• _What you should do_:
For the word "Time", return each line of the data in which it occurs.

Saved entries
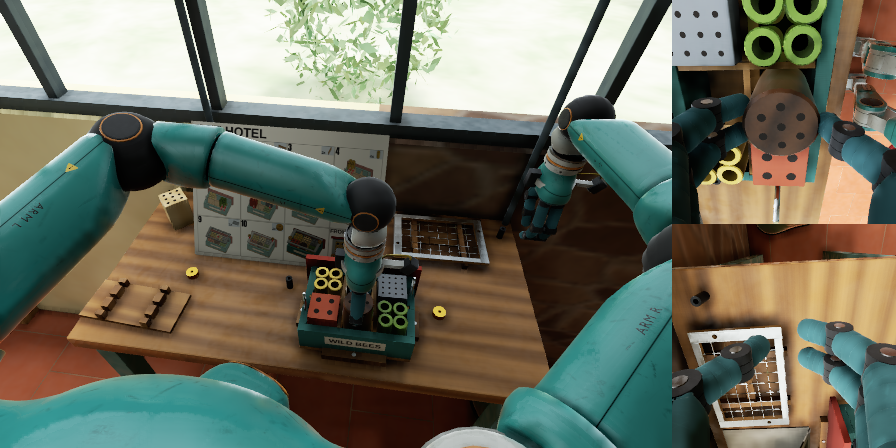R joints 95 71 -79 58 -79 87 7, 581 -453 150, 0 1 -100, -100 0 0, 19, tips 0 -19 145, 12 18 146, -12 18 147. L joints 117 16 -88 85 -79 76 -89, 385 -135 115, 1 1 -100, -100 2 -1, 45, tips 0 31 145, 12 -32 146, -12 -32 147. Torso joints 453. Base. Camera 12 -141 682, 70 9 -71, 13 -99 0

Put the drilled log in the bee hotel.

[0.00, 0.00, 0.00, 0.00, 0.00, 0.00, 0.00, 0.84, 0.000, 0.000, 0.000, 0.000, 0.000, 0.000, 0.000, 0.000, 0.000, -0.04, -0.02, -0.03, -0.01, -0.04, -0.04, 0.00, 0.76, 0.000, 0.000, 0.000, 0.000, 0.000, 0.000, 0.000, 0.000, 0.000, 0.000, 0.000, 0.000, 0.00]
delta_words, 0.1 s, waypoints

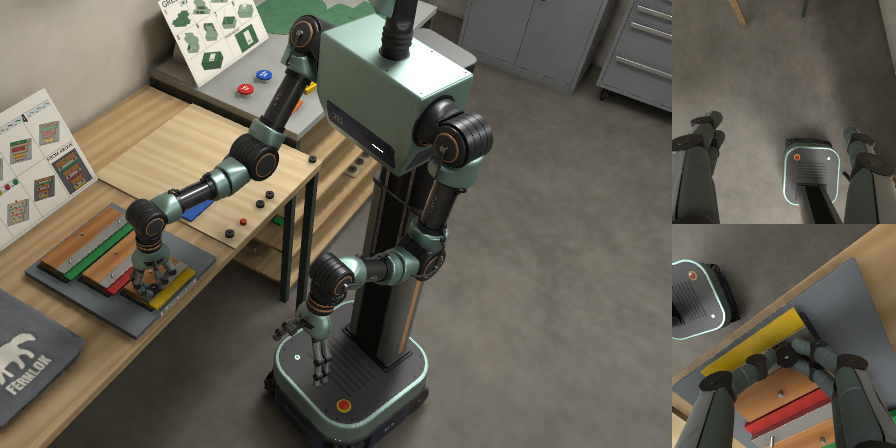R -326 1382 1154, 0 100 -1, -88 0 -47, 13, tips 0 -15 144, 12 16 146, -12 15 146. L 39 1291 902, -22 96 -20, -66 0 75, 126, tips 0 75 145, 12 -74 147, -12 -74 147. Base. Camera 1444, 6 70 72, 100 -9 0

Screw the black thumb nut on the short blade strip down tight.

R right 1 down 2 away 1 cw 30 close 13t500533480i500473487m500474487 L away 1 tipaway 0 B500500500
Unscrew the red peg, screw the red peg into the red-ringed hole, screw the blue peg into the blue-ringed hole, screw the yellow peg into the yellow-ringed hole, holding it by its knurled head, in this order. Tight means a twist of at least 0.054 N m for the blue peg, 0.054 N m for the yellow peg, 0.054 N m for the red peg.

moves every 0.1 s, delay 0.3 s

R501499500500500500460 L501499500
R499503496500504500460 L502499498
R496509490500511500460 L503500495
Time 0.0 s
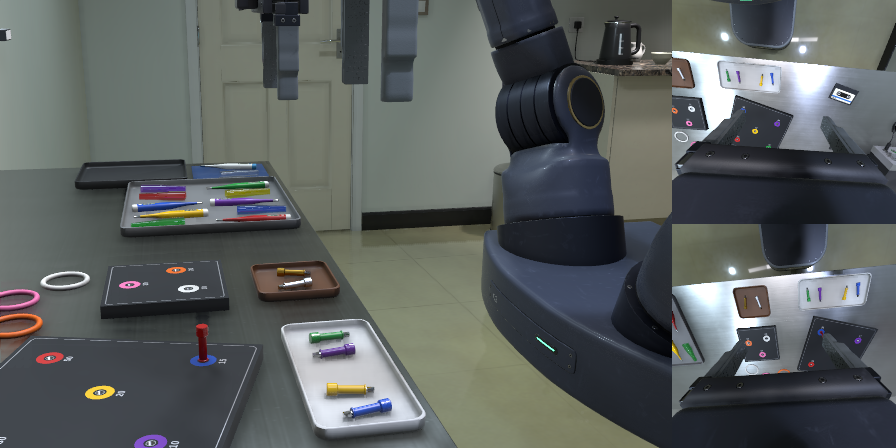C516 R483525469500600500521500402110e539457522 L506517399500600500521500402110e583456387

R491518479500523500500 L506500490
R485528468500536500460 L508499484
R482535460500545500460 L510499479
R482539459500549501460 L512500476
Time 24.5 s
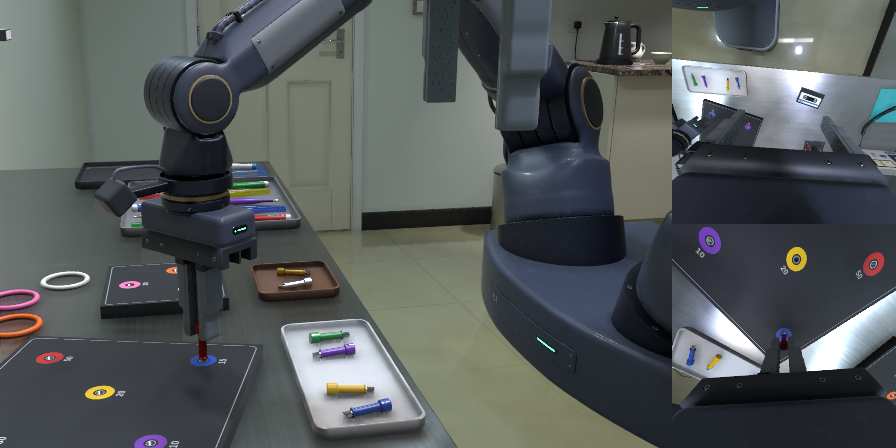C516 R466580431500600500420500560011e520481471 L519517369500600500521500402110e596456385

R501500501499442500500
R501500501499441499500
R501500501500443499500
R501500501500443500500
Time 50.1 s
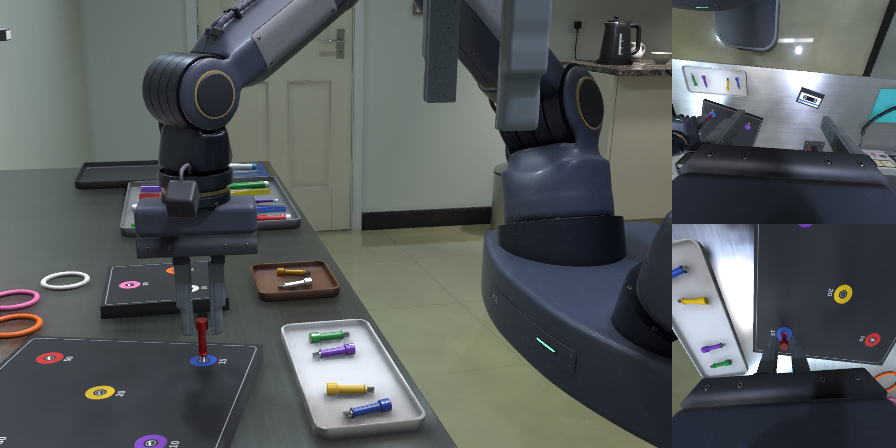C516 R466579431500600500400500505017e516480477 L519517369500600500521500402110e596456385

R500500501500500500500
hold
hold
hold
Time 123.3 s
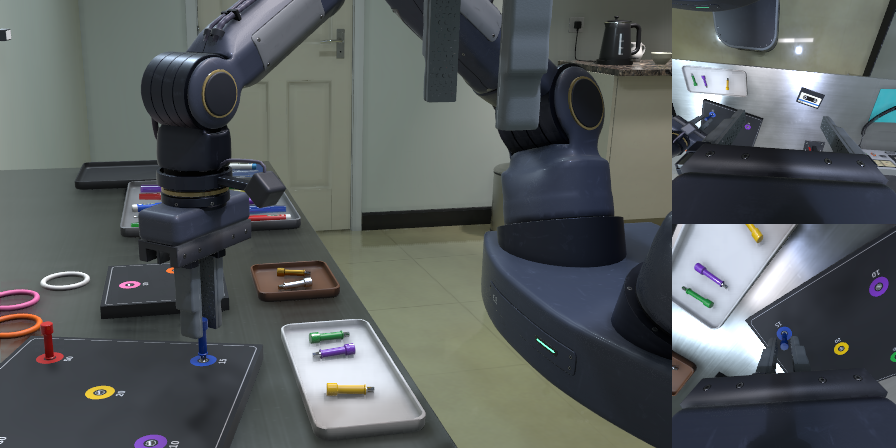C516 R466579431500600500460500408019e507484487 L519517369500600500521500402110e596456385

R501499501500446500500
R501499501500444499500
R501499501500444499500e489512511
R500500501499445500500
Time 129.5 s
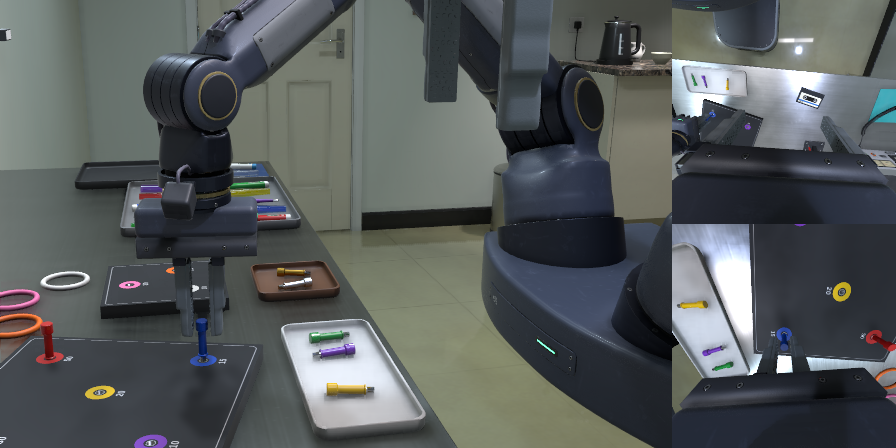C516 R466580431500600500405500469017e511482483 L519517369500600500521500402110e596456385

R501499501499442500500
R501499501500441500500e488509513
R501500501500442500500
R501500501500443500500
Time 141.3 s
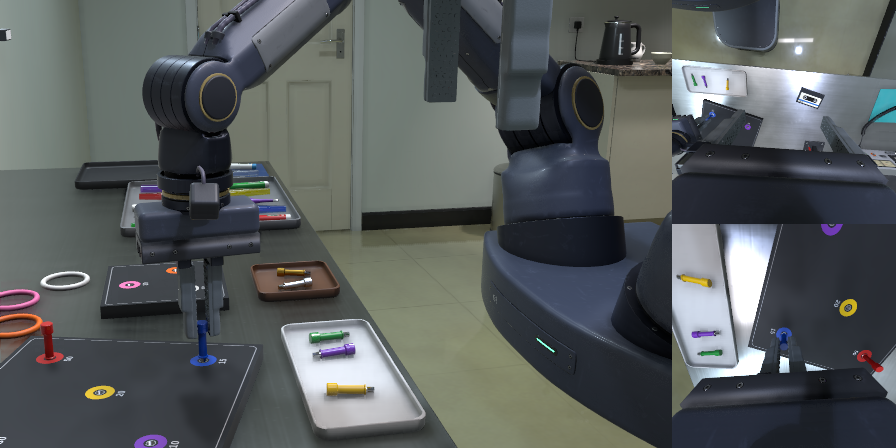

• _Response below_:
Time 0.0 s
Time 24.5 s
Time 50.1 s
Time 123.3 s
Time 129.5 s
Time 141.3 s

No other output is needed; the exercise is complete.